Kondisi ini berdampak pada upaya saling pengertian antara Pak Geuchik dengan lembaga pengawas yang harusnya berada pada jalur independen atau Wasit dalam hal pengawasan , pengayoman, pembinaan dan penindakan, lantas menjadikan dirinya sebagai PlayMaker Layaknya pemain gelandang tengah. Yang lincah dengan Bola bola operan kiri kanan dalam melirik cantiknya gadis desa.

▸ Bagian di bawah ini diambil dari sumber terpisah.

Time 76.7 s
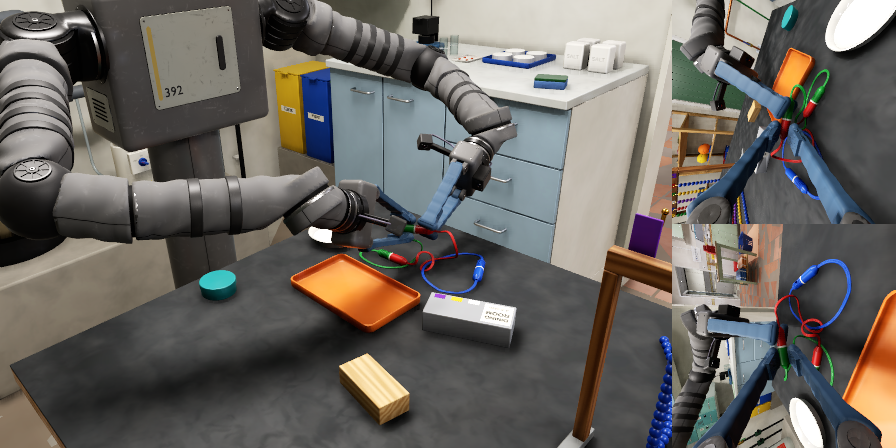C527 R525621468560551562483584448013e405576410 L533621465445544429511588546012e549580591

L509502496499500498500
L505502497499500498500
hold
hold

Bila kondisi ini terus berlanjut. Seperti Kata Novel Baswedan. Indonesia berbahaya bagi orang orang yang ingin memberantas korupsi.
BINTEK DALAM SEBUAH KISAH
Kembali kepada Bintek.Disalah satu Desa Antah berantah ( nama samaran ) Pada saat musrenbangdes . Pak Geuchik nya langsung bilang ini ada beberapa pos anggaran untuk bintek sekitar puluhan juta tidak bisa diganggu gugat karena agenda kolektif. Intinya untuk anggaran ini tidak perlu dimusyawarahkan. Dan PlayMaker sudah pasti telah menyiapkan langkah langkah yang perlu dilakukan termasuk menyiapkan lembaga penyelenggara bintek.
Uniknya.lagi dari beberapa program titipan yang diusulkan oleh pihak ketiga ini tidak jelas. Proposalnya.
Berapa anggaran yang dibutuhkan. Siapa penyelenggara. Tempatnya dimana . Materi yang disajikan apa saja . Dan peserta yang ikut harusnya sesuai dengan materi Bintek. Ini juga tidak jelas. Sehingga hampir setiap tahun anggaran peserta bintek Keuchik Gampong selalu ikut serta. ?meskipun sudah pernah bintek beberapa kali.
Jadi dari uraian cerita diatas kiranya kita dapat sedikit gambaran bintek yang sedang dan akan dilaksanakan sekarang oleh desa desa di Aceh Utara. Dari awalnya apa pantas disebut sebagai Hasil Musrenbangdes atau hanya program GADIS DESA YANG RUPAWAN.